Mrs. Temple was sophisticated, modest, and soft spoken and wrote numerous short humorous articles that were published in newspapers and magazines of the era. Among their five children were twin girls born in 1947, Susan and Cynthia, popular classmates of this writer. Mom Betty and dad Fred founded the Medfield Writer’s Group which met often and enabled participants to share and critique their writings. Mrs. Temple once asked me what I wanted to do with my writing and I told her I’d like to write and eventually be an author. She responded by saying, “It’s a tough way to make a living.” However, she mentioned she would be forever supportive of a writer just starting out in the profession.
Lastly but not least, this story ends with Mrs. “Dee” Flaherty who was married to my father, Mr. Ed Flaherty, for 50 years and lived at 15 Rear Pleasant Street, all within close proximity of most of the other families mentioned here. My mother took great joy in loving, feeding and raising all of her five children. As far as she was concerned, her children and her devoted husband, Ed, were all who mattered in life.
My mother always kept faith in the system, in humanity and in what she thought was the innate goodness of the people in her world. She liked Elvis Presley, and enjoyed listening to his music. She marveled over the fact that Elvis was born on her birthday, January 8. She was born in 1916, while the King was born in 1935. Mom also enjoyed the music of Lawrence Welk and never missed watching his television show, even after it went into syndication. Her and my dad’s favorite music of all had to be the Big Band sound – Glenn Miller and Tommy Dorsey and Glen Gray and his Casa Loma Orchestra – albums they play to unwind after a hard day’s work.
As a child, I’ll always remember how fun-loving and affectionate my mother was. If I didn’t want the school lunch, she would make me my favorite peanut butter and jelly sandwich or maybe a toasted BLT.
She was a very beautiful and sensitive woman and those qualities came through in her artwork, especially painting in water colors or drawing in pastels. This was a talent she would pass down to all of her children as well as grandchildren.
My mother grew up in an Italian household on Frairy Street. She learned to make Italian tomato sauce from her mother. It was a recipe that had been passed down for generations. Everyone who ever ate my mother’s spaghetti with her sauce raved about the flavor. I remember how my mother would make a pound of spaghetti and top it off with her sauce in preparation for special occasions, like a Boy Scout banquet or a regional 4-H Club dinner. That platter of food was the first food eaten all the time. People just loved her Italian cooking.

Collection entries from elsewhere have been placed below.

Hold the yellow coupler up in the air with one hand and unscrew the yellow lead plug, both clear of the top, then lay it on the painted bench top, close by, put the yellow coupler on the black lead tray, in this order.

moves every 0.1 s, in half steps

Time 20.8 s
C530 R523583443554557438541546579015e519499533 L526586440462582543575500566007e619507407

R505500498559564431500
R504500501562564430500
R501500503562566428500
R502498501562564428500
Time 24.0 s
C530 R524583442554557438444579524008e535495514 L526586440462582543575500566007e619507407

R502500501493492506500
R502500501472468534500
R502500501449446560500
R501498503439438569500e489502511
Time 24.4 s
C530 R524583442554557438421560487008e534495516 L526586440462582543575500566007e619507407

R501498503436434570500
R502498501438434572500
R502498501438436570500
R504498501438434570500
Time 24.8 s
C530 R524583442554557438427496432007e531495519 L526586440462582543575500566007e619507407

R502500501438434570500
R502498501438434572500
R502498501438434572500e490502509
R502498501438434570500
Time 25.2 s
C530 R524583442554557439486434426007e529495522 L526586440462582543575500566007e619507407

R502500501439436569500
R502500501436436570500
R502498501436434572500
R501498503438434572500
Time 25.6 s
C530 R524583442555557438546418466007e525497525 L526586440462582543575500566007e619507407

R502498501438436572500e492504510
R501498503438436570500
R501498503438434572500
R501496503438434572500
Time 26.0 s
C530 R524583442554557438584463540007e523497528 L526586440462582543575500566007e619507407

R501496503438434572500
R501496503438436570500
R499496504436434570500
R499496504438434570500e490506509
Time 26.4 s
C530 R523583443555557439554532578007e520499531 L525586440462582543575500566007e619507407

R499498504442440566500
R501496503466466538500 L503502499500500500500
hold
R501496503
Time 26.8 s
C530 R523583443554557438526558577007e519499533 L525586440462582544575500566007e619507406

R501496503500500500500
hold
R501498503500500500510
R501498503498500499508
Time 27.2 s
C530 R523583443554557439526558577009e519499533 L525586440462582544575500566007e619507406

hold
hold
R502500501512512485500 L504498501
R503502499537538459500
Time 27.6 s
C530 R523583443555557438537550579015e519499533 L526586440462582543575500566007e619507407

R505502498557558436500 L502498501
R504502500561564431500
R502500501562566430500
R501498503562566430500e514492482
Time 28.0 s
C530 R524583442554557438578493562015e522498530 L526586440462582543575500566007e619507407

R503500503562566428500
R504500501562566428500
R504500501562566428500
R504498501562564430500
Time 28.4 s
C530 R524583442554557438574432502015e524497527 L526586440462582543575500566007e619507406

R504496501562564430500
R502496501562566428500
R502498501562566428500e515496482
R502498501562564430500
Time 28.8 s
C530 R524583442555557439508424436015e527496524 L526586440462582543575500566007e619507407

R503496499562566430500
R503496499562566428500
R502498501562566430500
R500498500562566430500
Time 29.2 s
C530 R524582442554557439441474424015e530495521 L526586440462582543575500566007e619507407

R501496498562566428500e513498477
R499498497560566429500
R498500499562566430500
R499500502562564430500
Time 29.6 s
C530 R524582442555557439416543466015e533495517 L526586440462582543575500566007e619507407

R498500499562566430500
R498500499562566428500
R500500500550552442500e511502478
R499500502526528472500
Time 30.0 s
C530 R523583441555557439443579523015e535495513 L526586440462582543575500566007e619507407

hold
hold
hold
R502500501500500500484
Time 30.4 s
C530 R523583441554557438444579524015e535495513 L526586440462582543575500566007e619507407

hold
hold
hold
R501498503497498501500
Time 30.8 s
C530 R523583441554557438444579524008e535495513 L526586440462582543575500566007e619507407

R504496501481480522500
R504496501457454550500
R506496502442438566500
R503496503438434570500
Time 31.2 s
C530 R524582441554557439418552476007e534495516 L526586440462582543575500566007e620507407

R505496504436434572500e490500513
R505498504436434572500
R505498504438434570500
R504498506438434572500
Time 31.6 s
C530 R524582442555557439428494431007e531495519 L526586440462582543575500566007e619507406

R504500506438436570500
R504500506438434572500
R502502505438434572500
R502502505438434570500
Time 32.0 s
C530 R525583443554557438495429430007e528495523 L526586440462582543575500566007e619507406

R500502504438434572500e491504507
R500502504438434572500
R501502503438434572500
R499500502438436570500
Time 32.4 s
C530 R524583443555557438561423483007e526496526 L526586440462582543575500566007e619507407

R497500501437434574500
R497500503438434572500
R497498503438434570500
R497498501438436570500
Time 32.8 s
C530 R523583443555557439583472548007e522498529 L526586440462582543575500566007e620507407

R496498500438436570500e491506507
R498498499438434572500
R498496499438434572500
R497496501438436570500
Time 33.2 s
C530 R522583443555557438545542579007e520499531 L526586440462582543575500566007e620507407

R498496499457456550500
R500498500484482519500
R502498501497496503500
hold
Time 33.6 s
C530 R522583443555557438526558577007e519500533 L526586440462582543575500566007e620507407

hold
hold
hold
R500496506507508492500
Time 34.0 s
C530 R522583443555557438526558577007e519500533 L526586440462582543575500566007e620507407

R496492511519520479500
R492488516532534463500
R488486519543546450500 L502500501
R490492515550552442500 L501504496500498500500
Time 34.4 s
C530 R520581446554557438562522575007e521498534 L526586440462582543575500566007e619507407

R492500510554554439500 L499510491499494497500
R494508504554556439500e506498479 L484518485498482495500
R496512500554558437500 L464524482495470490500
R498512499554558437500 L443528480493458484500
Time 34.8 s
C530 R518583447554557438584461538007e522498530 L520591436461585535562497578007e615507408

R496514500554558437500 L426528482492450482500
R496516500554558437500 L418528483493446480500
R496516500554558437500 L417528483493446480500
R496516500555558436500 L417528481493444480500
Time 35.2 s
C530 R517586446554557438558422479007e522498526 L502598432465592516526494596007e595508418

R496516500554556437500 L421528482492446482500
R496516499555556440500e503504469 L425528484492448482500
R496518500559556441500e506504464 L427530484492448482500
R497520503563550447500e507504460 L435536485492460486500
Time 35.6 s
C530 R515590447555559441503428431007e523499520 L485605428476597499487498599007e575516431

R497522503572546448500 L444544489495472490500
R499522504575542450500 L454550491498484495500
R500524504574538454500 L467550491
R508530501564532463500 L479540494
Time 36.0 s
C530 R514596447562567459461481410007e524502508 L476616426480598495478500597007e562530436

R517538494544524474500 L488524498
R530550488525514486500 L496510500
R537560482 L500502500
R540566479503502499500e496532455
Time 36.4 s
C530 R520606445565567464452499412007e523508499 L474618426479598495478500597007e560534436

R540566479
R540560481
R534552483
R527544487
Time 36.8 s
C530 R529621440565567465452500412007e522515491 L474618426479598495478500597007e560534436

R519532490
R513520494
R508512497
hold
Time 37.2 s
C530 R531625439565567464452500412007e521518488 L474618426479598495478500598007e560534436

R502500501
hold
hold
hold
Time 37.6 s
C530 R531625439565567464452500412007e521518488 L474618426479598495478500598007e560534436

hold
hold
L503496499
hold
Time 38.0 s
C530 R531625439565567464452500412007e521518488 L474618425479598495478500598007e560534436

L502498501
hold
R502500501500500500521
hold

In 1999 on Mother’s Day I decided to give my mother a cat that I had adopted from the Medfield Animal Shelter. As she was living on Pleasant Street, I thought she would enjoy the company of this very affectionate and loyal pet.
It was the late winter of that year, and mice had gotten into the basement of the house. Gramma Dee, as she was known to her grandchildren, liked having the cat for company and decided to call her Blue, because of her coat color. Within just a few days the cat was able to rid the house of mice and a golden mood enraptured their home.
Gramma Dee grew to cherish Blue, and the cat in turn would nudge her way into Gramma Dee’s ankles. It was the cat’s way of showing thanks to Gramma Dee for giving her a home. As their bond grew stronger, their lives mutually expressed a goodness and union of two hearts and minds, both thinking and beating as one.
My mother was Dee Flaherty and she was the most important woman in our family lives. She taught me, along with my brothers and sisters, to love and embrace life. It is now with that same spirit that we all believe just a little more in heaven.